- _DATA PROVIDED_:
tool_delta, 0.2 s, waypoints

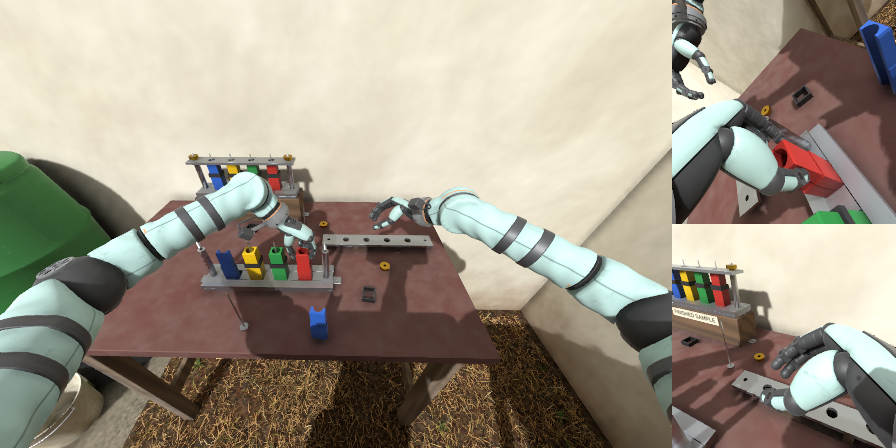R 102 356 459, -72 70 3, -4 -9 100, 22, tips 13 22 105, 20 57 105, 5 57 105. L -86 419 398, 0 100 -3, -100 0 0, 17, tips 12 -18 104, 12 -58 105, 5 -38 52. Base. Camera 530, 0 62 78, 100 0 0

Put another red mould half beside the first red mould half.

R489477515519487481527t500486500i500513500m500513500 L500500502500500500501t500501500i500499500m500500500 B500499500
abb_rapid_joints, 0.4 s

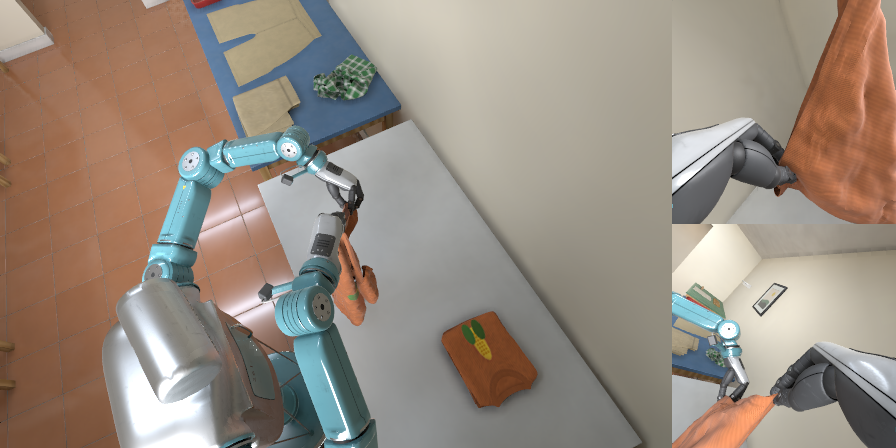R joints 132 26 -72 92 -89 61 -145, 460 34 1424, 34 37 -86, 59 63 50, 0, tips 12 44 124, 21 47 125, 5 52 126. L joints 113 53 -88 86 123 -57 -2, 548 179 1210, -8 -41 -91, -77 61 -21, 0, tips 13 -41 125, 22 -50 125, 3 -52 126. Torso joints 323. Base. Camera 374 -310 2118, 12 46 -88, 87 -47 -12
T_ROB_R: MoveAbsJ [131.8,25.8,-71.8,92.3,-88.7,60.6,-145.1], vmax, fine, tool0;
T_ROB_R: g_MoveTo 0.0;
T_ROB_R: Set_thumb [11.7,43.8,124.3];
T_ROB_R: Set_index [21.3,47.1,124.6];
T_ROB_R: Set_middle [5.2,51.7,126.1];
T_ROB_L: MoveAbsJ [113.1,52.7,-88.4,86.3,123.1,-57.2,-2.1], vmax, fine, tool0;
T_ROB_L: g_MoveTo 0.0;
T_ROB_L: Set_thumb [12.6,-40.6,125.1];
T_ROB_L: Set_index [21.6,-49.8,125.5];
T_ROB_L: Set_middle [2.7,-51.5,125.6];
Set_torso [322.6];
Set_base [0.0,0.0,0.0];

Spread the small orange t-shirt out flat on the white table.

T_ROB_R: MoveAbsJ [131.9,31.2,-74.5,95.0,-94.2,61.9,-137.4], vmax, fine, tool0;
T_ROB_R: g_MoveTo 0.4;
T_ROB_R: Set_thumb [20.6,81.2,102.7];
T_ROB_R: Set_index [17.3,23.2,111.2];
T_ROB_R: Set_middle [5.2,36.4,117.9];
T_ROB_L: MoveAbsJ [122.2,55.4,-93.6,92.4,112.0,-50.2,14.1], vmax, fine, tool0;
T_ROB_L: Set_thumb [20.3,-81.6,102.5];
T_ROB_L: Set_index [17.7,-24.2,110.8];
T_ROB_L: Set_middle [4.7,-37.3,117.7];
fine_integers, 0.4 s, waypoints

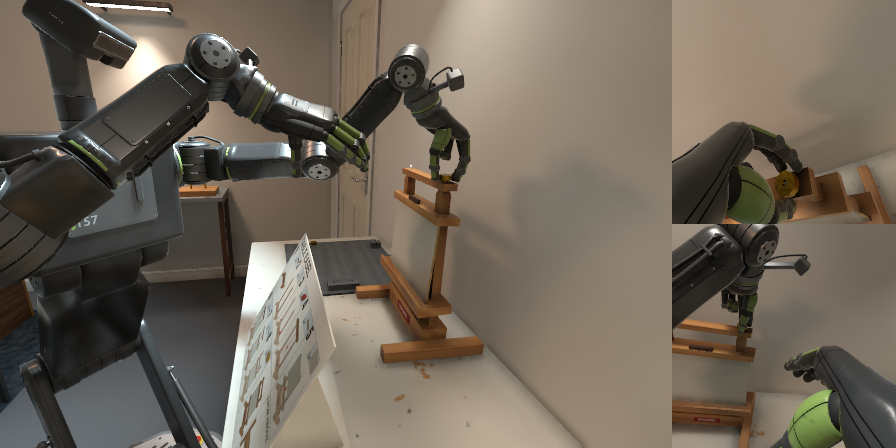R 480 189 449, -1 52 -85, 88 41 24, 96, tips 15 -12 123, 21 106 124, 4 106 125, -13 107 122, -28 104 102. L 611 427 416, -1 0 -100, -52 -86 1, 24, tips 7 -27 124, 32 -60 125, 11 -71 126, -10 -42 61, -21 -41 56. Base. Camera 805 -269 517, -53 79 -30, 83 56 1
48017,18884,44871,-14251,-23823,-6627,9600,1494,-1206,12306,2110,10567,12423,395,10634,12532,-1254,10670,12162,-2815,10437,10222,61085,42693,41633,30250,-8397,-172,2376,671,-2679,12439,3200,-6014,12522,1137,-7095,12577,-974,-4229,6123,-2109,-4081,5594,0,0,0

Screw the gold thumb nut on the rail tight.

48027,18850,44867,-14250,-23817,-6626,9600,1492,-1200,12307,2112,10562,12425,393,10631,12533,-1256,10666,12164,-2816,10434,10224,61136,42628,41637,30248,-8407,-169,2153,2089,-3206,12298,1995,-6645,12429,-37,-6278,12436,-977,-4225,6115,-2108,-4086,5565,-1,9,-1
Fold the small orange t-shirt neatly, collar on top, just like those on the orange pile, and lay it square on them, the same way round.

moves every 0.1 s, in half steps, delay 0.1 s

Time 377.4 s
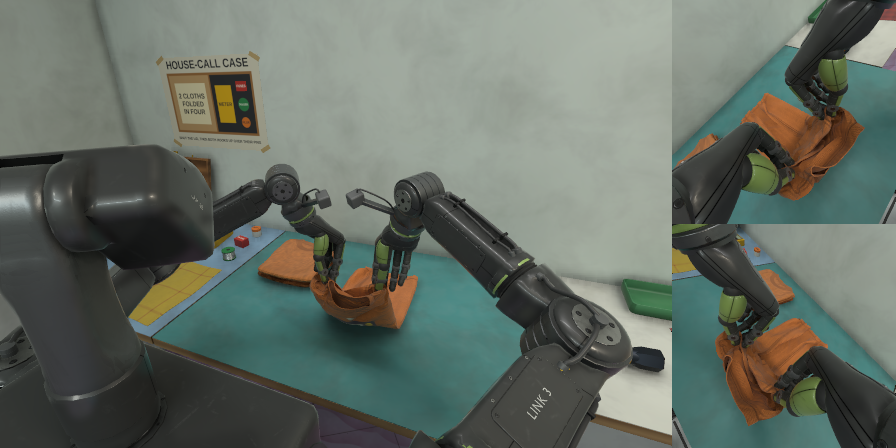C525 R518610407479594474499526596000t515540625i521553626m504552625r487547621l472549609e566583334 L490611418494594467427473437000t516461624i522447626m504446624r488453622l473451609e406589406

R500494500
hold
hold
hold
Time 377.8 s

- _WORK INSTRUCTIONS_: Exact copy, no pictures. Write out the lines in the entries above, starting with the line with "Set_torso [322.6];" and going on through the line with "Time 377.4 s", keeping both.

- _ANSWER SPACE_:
Set_torso [322.6];
Set_base [0.0,0.0,0.0];

Spread the small orange t-shirt out flat on the white table.

T_ROB_R: MoveAbsJ [131.9,31.2,-74.5,95.0,-94.2,61.9,-137.4], vmax, fine, tool0;
T_ROB_R: g_MoveTo 0.4;
T_ROB_R: Set_thumb [20.6,81.2,102.7];
T_ROB_R: Set_index [17.3,23.2,111.2];
T_ROB_R: Set_middle [5.2,36.4,117.9];
T_ROB_L: MoveAbsJ [122.2,55.4,-93.6,92.4,112.0,-50.2,14.1], vmax, fine, tool0;
T_ROB_L: Set_thumb [20.3,-81.6,102.5];
T_ROB_L: Set_index [17.7,-24.2,110.8];
T_ROB_L: Set_middle [4.7,-37.3,117.7];
fine_integers, 0.4 s, waypoints

R 480 189 449, -1 52 -85, 88 41 24, 96, tips 15 -12 123, 21 106 124, 4 106 125, -13 107 122, -28 104 102. L 611 427 416, -1 0 -100, -52 -86 1, 24, tips 7 -27 124, 32 -60 125, 11 -71 126, -10 -42 61, -21 -41 56. Base. Camera 805 -269 517, -53 79 -30, 83 56 1
48017,18884,44871,-14251,-23823,-6627,9600,1494,-1206,12306,2110,10567,12423,395,10634,12532,-1254,10670,12162,-2815,10437,10222,61085,42693,41633,30250,-8397,-172,2376,671,-2679,12439,3200,-6014,12522,1137,-7095,12577,-974,-4229,6123,-2109,-4081,5594,0,0,0

Screw the gold thumb nut on the rail tight.

48027,18850,44867,-14250,-23817,-6626,9600,1492,-1200,12307,2112,10562,12425,393,10631,12533,-1256,10666,12164,-2816,10434,10224,61136,42628,41637,30248,-8407,-169,2153,2089,-3206,12298,1995,-6645,12429,-37,-6278,12436,-977,-4225,6115,-2108,-4086,5565,-1,9,-1
Fold the small orange t-shirt neatly, collar on top, just like those on the orange pile, and lay it square on them, the same way round.

moves every 0.1 s, in half steps, delay 0.1 s

Time 377.4 s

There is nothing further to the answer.